- Map of Chechen Republic
- Location: Grozny, Chechnya (Russia)
- Date: 27 December 2002
- Target: Chechen government HQ
- Attack type: Car bombs
- Deaths: 83
- Injured: 210
- Perpetrators: Riyad-us Salihiin

= 2002 Grozny truck bombing =

2002 incident in Grozny, Chechnya

The Grozny truck bombing occurred on 27 December 2002, when three Chechen suicide bombers ran vehicles into the heavily guarded republic's government headquarters in the regional capital Grozny.

== Details ==
The drivers of two vehicles reportedly wore federal military uniforms and carried official passes which allowed them through three successive military checkpoints on their way to the headquarters building. A guard at the fourth and final checkpoint attempted to inspect the vehicles, and began firing on the vehicles as they drove through the checkpoint towards the building.
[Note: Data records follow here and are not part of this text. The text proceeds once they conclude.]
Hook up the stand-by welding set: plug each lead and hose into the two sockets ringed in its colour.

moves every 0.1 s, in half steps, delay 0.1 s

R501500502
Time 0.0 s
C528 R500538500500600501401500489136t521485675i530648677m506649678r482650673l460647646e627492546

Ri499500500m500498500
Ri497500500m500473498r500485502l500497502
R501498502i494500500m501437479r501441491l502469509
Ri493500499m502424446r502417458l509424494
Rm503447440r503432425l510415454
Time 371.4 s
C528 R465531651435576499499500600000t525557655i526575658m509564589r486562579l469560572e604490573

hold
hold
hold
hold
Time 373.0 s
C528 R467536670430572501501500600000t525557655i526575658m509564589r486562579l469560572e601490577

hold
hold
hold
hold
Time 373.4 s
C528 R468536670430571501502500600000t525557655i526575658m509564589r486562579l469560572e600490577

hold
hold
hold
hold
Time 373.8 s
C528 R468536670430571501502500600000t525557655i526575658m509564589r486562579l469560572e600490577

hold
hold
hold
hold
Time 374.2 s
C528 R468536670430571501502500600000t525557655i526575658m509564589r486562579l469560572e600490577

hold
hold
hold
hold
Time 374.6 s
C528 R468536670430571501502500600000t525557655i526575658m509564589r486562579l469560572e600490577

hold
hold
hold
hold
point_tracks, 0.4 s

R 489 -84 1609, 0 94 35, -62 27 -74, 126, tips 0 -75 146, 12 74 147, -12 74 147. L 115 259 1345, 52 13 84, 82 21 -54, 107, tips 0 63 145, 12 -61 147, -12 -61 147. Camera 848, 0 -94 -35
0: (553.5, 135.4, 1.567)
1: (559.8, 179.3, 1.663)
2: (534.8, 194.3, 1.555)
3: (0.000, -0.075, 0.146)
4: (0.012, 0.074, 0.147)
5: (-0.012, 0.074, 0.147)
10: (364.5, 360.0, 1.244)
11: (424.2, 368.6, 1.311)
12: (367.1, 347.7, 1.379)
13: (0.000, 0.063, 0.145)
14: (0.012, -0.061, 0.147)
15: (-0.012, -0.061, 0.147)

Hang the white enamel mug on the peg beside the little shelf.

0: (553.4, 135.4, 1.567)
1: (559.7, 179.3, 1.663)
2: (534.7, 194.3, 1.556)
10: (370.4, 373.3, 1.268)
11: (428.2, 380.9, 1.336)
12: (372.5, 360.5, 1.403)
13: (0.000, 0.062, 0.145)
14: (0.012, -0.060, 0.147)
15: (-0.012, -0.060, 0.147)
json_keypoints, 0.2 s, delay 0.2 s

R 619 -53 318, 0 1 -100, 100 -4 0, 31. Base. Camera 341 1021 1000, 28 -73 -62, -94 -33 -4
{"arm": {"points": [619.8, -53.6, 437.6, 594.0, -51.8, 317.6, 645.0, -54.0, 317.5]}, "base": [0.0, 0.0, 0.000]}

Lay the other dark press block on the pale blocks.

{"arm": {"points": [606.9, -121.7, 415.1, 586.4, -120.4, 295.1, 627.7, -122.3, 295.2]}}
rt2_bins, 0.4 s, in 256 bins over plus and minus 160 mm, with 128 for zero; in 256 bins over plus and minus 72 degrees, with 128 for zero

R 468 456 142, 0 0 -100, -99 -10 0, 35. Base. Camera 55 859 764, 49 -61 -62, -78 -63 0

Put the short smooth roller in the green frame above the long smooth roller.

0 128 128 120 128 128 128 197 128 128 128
The explosion by the equivalent of a ton of dynamite brought down the roof and floors of the four-story building. The first reports mentioned as few as two dead. Ultimately, Chechen officials said 83 people were killed (48 on the spot) and 210 were injured. Several Chechen administration officials were injured in the attack, including Deputy Prime Minister Zina Batyzheva (seriously wounded) and Chechen Security Council Secretary Rudnik Dudayev. The head of the pro-Russian administration in Chechnya, Akhmad Kadyrov, and his Prime Minister, Mikhail Babich, were not in the building at the time.

== Responsibility ==

Colonel Ilya Shabalkin, spokesman for the joint federal forces in Chechnya, said the bombing was organized by Chechen rebel field commanders Abu al-Walid and Shamil Basayev. Basayev claimed responsibility for the planning and execution of the attack, saying that he personally detonated the bomb by remote control.

Some news reports called the attack an act of terrorism, which with 83 confirmed fatalities, would have been the deadliest terrorist attack in Chechnya. Others described the attackers as militants and rebels and not terrorists.